Shanghai Yutian Guanjia Technology Co., Ltd. (hereinafter referred to as "the Company") held the 15th meeting of the second board of directors on March 30, 2026, and approved the proposal on the provision for asset impairment for the year 2025. The specific details are as follows:
I. Basic Situation of the Provision for Impairment in 2025
According to the "Enterprise Accounting Standards" and relevant accounting policies, combined with the actual operating conditions of the Company and changes in the industry market, to objectively and fairly reflect the Company's financial status and operating results for the year 2025, based on the principle of prudence, the Company has made provisions for impairment of relevant assets that may occur as of December 31, 2025, within the scope of the consolidated financial statements.

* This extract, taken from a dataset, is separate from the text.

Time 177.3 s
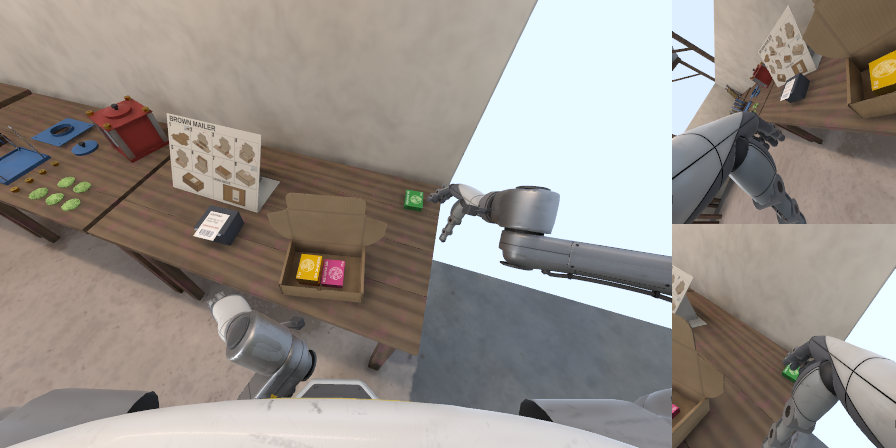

In 2025, the total provision for impairment made by the Company amounted to CNY 23,627,866.08, including CNY 5,319,519.22 for credit impairment and CNY 18,308,346.86 for asset impairment, as detailed in the table below:
| Item | Amount for the Current Period (CNY) |
|---|---|
| I. Credit Impairment Provision | 5,319,519.22 |
| - Bad Debt Provision for Accounts Receivable | 3,565,851.02 |
| - Bad Debt Provision for Other Receivables | 373,362.93 |
| - Bad Debt Provision for Long-term Receivables | 1,380,305.27 |
| II. Asset Impairment Provision | 18,308,346.86 |
| - Provision for Inventory Decline and Contract Performance Cost | 16,700,111.42 |
| - Provision for Fixed Asset Impairment | 1,608,235.44 |
| Total | 23,627,866.08 |
II. Basis and Method for the Provision for Asset Impairment
The credit impairment provision and asset impairment provision are based on the expected credit losses for financial assets measured at amortized cost, debt instruments measured at fair value with changes recognized in other comprehensive income, contract assets, and financial guarantee contracts. The Group considers reasonable and evidence-based information regarding past events, current conditions, and forecasts of future economic conditions to calculate the expected credit losses.
At each balance sheet date, the Group measures the expected credit losses for financial instruments at different stages. Financial instruments that have not significantly increased in credit risk since initial recognition are classified as Stage 1, and the Group measures the loss provision based on expected credit losses over the next 12 months. Financial instruments that have significantly increased in credit risk but have not yet experienced credit impairment are classified as Stage 2, and the Group measures the loss provision based on expected credit losses over the entire life of the instrument. Financial instruments that have experienced credit impairment since initial recognition are classified as Stage 3, and the Group measures the loss provision based on expected credit losses over the entire life of the instrument.